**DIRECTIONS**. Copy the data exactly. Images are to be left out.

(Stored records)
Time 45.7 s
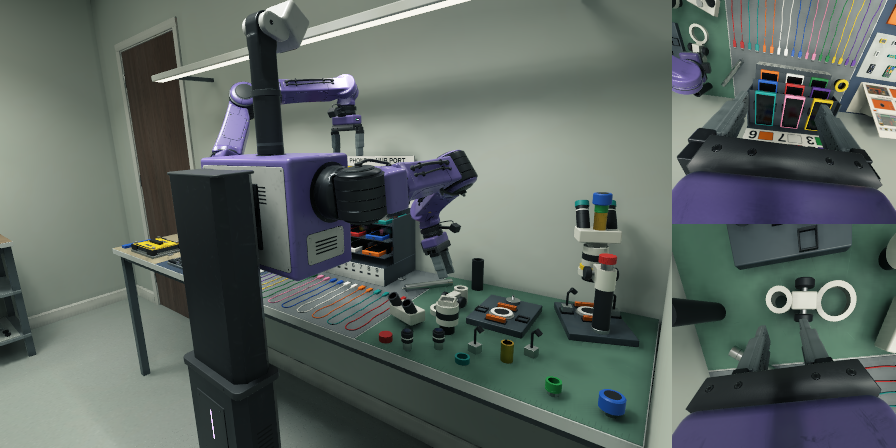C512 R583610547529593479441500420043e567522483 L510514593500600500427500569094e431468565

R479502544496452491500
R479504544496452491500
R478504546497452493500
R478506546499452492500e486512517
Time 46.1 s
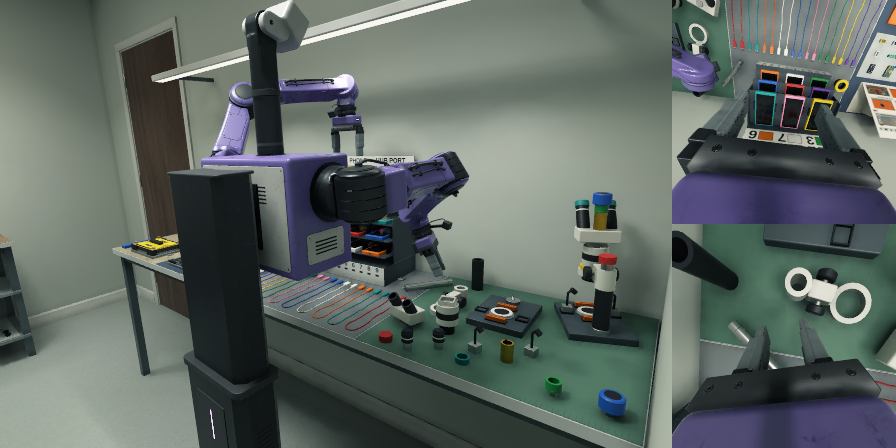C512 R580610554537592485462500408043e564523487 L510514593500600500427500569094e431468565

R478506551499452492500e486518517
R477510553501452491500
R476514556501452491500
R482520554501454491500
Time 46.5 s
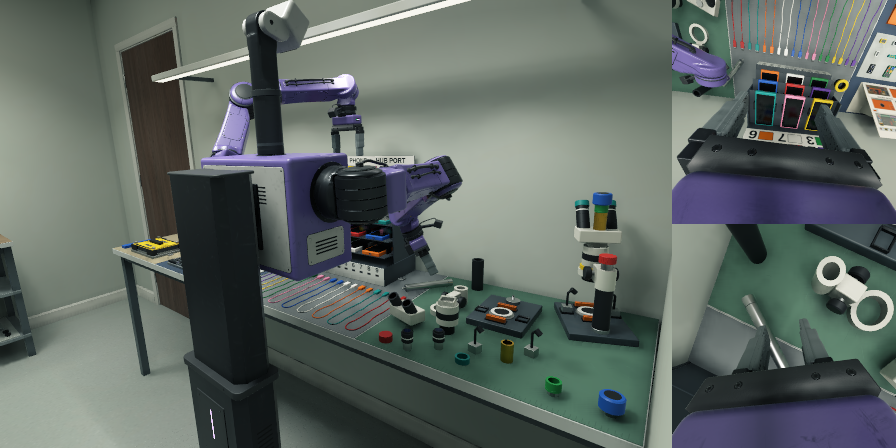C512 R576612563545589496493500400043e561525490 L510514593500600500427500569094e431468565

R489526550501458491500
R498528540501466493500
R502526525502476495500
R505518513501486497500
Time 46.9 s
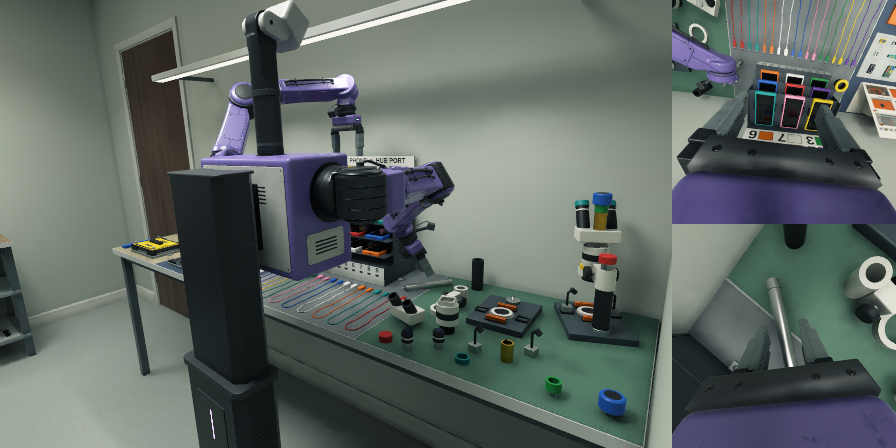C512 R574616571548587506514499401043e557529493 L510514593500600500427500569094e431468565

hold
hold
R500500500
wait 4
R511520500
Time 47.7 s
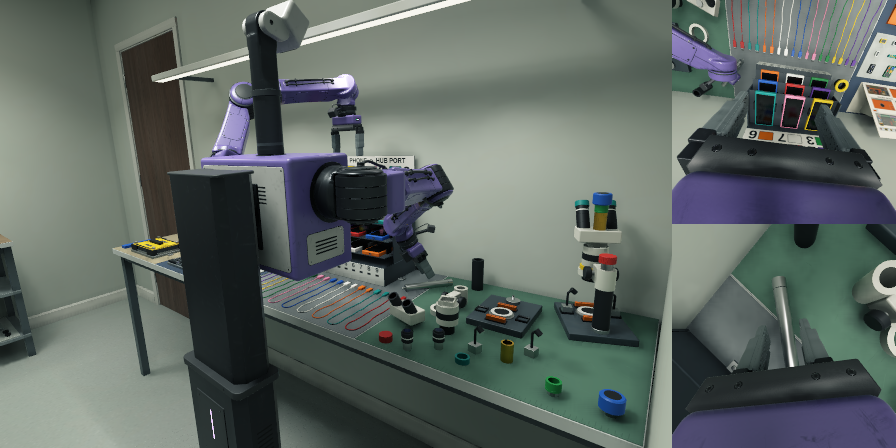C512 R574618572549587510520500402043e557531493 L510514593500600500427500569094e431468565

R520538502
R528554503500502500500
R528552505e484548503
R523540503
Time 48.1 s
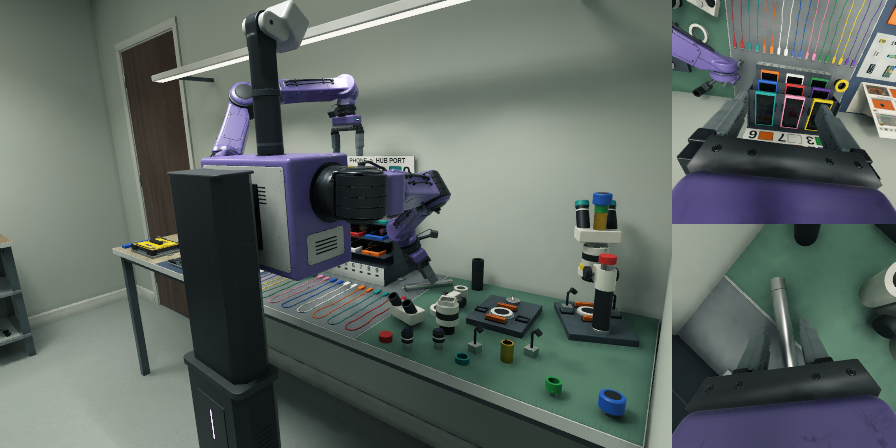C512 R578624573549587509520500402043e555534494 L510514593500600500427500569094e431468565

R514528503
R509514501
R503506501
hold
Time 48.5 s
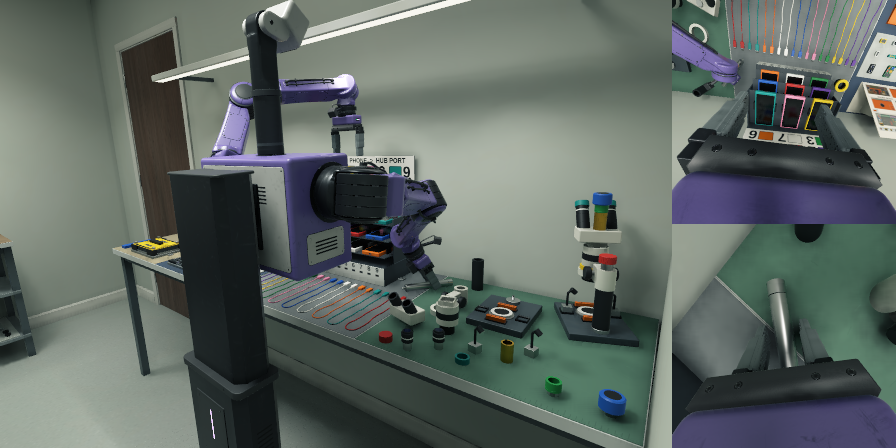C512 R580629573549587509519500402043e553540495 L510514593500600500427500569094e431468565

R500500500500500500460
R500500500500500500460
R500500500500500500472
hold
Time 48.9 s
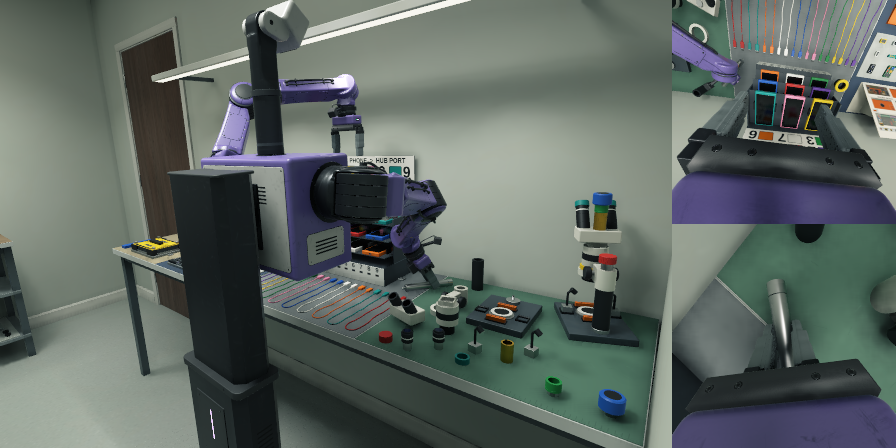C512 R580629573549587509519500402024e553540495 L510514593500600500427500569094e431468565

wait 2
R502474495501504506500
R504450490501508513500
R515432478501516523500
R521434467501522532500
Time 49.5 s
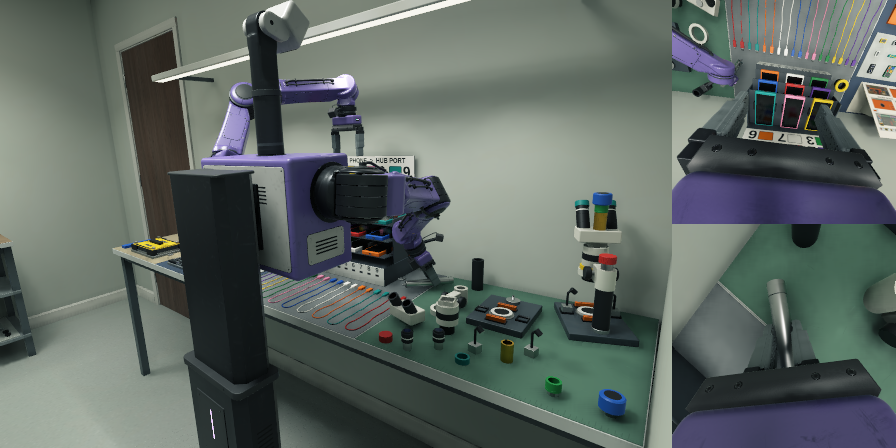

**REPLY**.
Time 45.7 s
C512 R583610547529593479441500420043e567522483 L510514593500600500427500569094e431468565

R479502544496452491500
R479504544496452491500
R478504546497452493500
R478506546499452492500e486512517
Time 46.1 s
C512 R580610554537592485462500408043e564523487 L510514593500600500427500569094e431468565

R478506551499452492500e486518517
R477510553501452491500
R476514556501452491500
R482520554501454491500
Time 46.5 s
C512 R576612563545589496493500400043e561525490 L510514593500600500427500569094e431468565

R489526550501458491500
R498528540501466493500
R502526525502476495500
R505518513501486497500
Time 46.9 s
C512 R574616571548587506514499401043e557529493 L510514593500600500427500569094e431468565

hold
hold
R500500500
wait 4
R511520500
Time 47.7 s
C512 R574618572549587510520500402043e557531493 L510514593500600500427500569094e431468565

R520538502
R528554503500502500500
R528552505e484548503
R523540503
Time 48.1 s
C512 R578624573549587509520500402043e555534494 L510514593500600500427500569094e431468565

R514528503
R509514501
R503506501
hold
Time 48.5 s
C512 R580629573549587509519500402043e553540495 L510514593500600500427500569094e431468565

R500500500500500500460
R500500500500500500460
R500500500500500500472
hold
Time 48.9 s
C512 R580629573549587509519500402024e553540495 L510514593500600500427500569094e431468565

wait 2
R502474495501504506500
R504450490501508513500
R515432478501516523500
R521434467501522532500
Time 49.5 s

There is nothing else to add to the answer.